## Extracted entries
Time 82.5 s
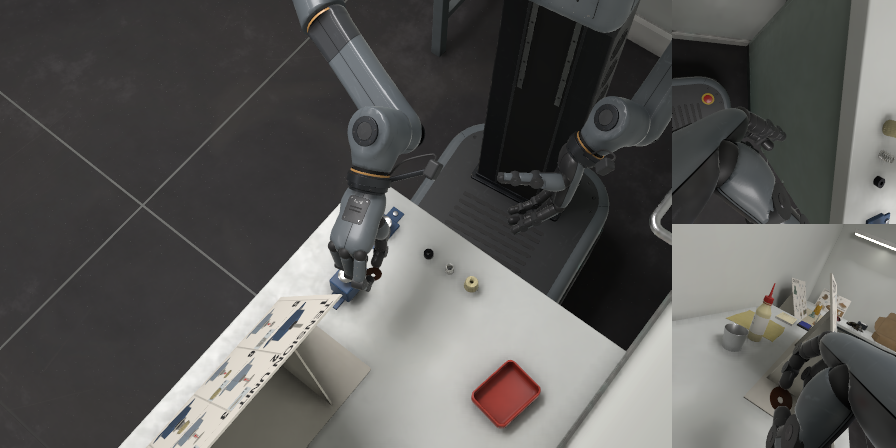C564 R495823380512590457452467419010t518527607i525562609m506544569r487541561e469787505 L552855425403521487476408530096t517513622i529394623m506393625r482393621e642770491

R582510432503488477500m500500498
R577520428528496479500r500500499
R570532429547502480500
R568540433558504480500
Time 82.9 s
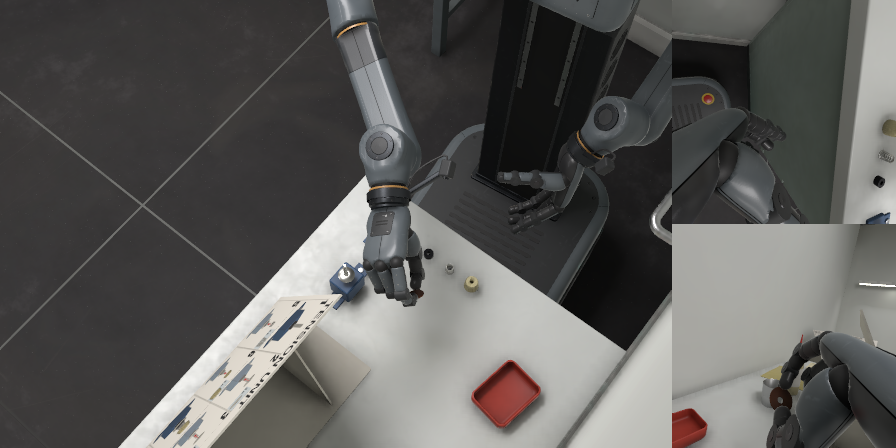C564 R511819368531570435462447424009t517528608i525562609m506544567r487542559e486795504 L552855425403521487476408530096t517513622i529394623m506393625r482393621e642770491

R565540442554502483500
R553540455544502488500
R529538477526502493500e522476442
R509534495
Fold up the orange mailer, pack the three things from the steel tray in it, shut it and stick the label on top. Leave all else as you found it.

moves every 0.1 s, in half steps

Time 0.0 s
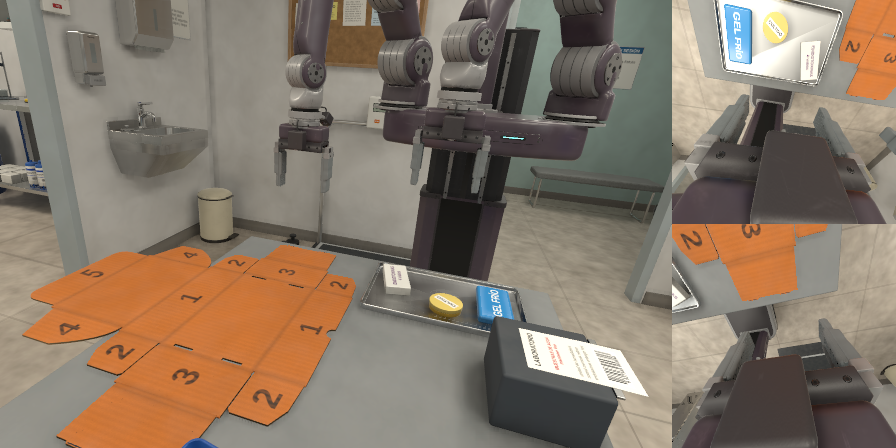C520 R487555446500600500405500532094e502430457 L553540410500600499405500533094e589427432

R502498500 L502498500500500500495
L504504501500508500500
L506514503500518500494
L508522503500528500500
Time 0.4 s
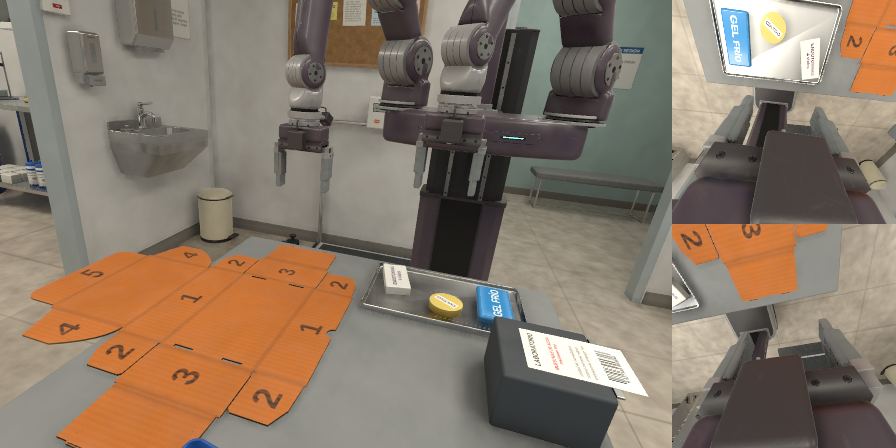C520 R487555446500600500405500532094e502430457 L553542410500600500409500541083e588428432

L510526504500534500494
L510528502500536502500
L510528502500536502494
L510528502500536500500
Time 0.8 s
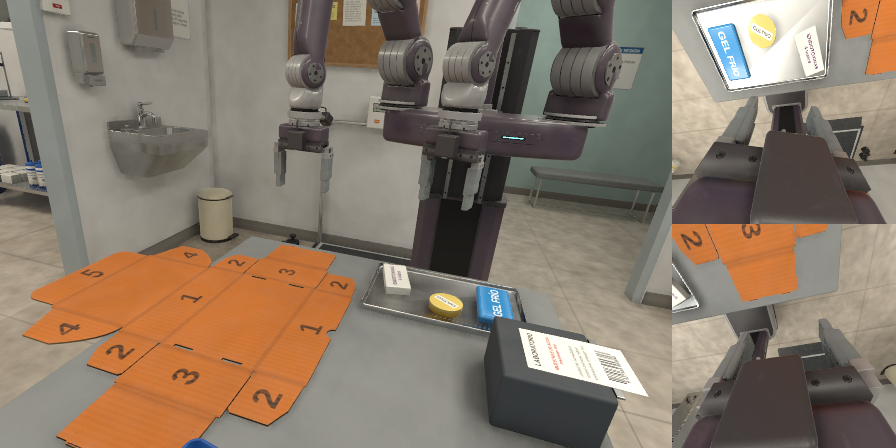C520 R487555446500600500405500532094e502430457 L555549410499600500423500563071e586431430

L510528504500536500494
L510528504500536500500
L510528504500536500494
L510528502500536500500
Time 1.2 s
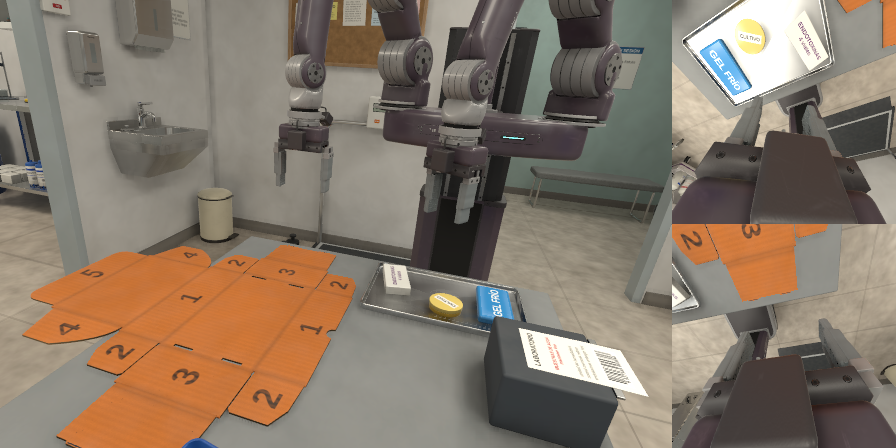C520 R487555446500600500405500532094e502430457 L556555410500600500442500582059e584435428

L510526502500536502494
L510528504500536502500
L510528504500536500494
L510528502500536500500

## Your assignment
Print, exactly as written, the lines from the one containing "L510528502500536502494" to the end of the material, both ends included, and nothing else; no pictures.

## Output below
L510528502500536502494
L510528502500536500500
Time 0.8 s
C520 R487555446500600500405500532094e502430457 L555549410499600500423500563071e586431430

L510528504500536500494
L510528504500536500500
L510528504500536500494
L510528502500536500500
Time 1.2 s
C520 R487555446500600500405500532094e502430457 L556555410500600500442500582059e584435428

L510526502500536502494
L510528504500536502500
L510528504500536500494
L510528502500536500500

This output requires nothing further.